To describe the cumulative incidence of and risk factors for tuberculosis (TB) infection among medical students.
In 1999, a cohort study of medical students with negative results (induration < 10 mm) on tuberculin skin test (TST) was performed. Students who had undergone two-step testing in 1998 were retested.
University and teaching hospital and referral center for TB and acquired immunodeficiency syndrome, and the Health Sciences Building of the Medical School of the Federal University of Rio de Janeiro, Brazil.
A sample of 618 consecutive medical students with negative TST results who had been tested 12 months before were approached. Information about sociodemographic characteristics, bacille Calmette-Guérin vaccination history, and potential exposures to TB was obtained using a standardized questionnaire. Four hundred fourteen (67%) students completed the study. Students were at two different levels of their training programs (juniors = no contact with patients; seniors = intensive contact with patients).
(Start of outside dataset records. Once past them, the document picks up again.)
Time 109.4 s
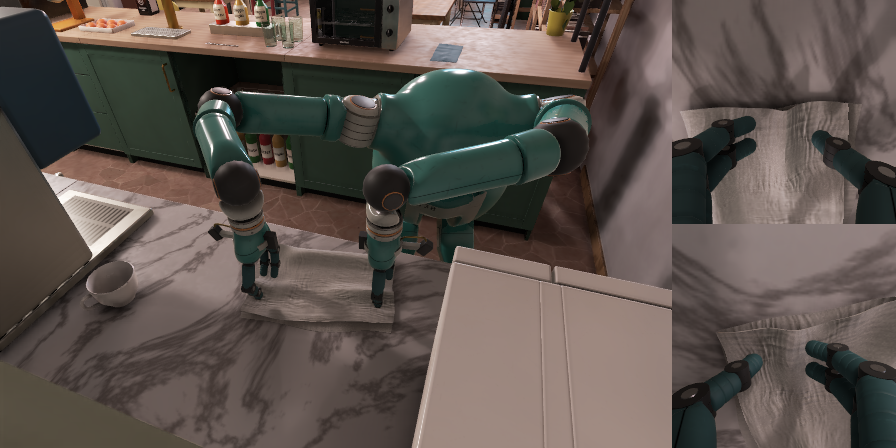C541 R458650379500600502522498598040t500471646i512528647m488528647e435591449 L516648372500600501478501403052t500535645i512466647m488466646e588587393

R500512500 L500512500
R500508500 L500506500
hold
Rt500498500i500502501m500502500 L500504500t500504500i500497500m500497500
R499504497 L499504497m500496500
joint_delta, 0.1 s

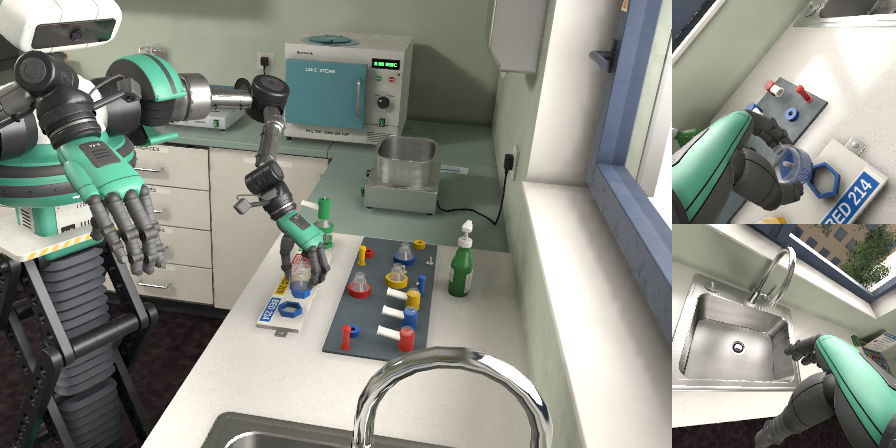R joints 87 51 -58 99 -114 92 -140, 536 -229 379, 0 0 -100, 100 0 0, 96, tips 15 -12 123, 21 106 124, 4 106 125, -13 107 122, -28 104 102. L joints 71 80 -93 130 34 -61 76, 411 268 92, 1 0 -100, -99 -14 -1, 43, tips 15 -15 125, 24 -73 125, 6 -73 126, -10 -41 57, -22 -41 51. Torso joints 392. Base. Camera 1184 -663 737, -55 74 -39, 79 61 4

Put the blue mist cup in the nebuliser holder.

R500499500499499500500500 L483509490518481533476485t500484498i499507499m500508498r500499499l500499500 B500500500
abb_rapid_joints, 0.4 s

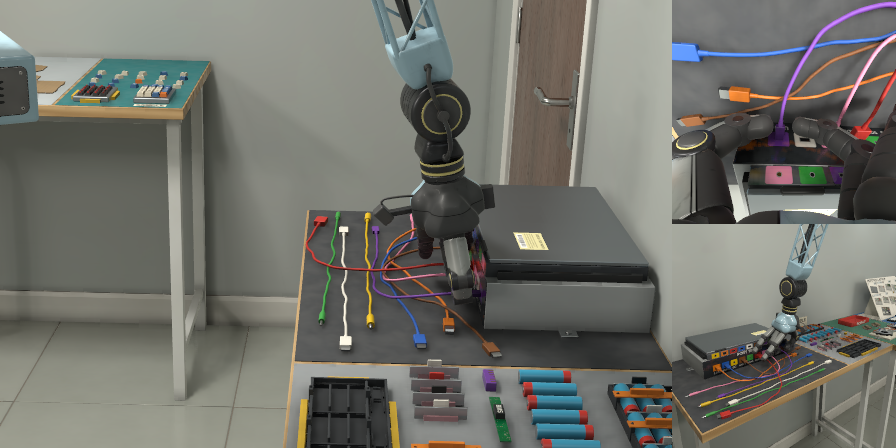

Of 414 participants, 16 (3.9%; 95% confidence interval, 1.06% to 12.1%) had converted to a positive reaction after 1 year. In a multivariate logistic regression analysis, higher level of clinical training was confirmed to be an independent factor associated with TST conversion (odds ratio, 4.77; 95% confidence interval, 1.01 to 22.46; P = .048).
Senior medical students are at increased risk of Mycobacterium tuberculosis infection in this setting. Therefore, a program of routine tuberculin skin testing and specific TB infection control guidelines are needed for this population (Infect Control Hosp Epidemiol 2002;23:591-594).